Last updated: 5 March 2026

1. Who we are

MyInsightReport ("we", "us", "our") operates the website at myinsightreport.com. For questions about this policy or data requests, contact us at support@myinsightreport.com.

2. What data we collect

Assessment answers

When you complete an assessment, your answers (numerical scores on a 0–3 scale) and your generated report data are stored in our database. This data is associated with a randomly generated Report ID — not with any personal identifier. No name, email address, or login is required.

Payment data

Payments are processed by Stripe. We do not handle or store credit card information directly. When a payment is completed, we receive from Stripe: the Stripe session ID, the Report ID you paid for, and the email address you provided to Stripe. This information is stored to allow you to recover access to your paid report.

Usage analytics

We use Google Analytics 4 to collect anonymised information about how the site is used — including pages visited, time on site, and general geographic location (country/city level). This data is collected via cookies and is processed by Google in accordance with their privacy policy. IP addresses are anonymised.

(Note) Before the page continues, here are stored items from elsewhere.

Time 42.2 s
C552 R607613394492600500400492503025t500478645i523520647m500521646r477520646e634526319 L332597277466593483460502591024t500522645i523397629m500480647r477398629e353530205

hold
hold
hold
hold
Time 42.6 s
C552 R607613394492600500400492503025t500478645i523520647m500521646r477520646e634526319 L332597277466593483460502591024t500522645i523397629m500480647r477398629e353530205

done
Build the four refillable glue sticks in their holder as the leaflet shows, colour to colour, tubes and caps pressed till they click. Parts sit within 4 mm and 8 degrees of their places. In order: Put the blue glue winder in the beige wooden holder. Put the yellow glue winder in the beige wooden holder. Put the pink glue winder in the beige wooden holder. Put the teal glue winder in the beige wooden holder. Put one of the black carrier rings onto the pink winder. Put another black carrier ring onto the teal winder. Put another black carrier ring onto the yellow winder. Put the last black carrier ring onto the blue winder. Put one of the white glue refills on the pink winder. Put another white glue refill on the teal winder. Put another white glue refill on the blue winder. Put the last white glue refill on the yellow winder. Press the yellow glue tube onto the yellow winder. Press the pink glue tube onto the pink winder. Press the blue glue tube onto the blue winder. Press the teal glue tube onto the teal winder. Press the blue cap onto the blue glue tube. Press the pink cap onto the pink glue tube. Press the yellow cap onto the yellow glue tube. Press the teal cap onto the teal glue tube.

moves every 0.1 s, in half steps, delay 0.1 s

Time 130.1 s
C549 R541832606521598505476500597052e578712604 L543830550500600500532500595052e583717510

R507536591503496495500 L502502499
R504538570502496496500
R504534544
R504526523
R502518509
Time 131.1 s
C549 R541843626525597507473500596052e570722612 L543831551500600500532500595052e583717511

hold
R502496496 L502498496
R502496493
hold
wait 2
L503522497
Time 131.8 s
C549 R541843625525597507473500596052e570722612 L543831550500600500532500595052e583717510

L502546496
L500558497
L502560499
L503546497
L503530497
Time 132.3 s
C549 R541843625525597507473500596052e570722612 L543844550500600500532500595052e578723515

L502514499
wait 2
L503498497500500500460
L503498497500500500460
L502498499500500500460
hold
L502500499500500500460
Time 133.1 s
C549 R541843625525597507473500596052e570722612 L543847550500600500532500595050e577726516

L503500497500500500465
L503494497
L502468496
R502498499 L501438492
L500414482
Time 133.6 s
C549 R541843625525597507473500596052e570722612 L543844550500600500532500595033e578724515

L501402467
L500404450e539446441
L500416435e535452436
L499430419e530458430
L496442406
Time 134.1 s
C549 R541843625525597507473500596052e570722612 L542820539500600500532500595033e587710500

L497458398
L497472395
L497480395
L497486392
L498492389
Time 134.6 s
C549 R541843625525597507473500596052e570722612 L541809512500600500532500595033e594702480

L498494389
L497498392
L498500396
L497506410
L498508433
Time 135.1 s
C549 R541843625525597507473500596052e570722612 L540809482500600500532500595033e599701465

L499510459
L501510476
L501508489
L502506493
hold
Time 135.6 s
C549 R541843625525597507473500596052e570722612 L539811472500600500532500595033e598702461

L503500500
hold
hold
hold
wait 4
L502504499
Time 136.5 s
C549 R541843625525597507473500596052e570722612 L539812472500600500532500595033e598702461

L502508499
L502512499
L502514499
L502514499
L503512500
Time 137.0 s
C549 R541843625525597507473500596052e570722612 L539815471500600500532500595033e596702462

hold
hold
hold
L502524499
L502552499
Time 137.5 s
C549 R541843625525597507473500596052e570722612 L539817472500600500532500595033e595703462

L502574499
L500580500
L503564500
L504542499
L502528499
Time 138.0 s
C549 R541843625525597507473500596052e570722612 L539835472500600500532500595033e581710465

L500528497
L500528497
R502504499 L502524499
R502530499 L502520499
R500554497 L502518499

We also log internal events (page visits, assessment completions, payments) in our own database using a hashed IP address. This data is used only for understanding how the site is being used and is never shared.

Session data

We use standard PHP sessions to maintain your state as you move through the assessment. Session data is stored temporarily on our server and expires after your browsing session ends.

3. How we use your data

  • Assessment data — to generate and display your report, and to allow you to recover a paid report if you lose your session
  • Payment data — to verify your payment and grant access to your full report
  • Analytics data — to understand how the site is used and improve it
  • Email address — stored securely; used only if you contact us for support

We do not sell, rent, or share your personal data with third parties for marketing purposes.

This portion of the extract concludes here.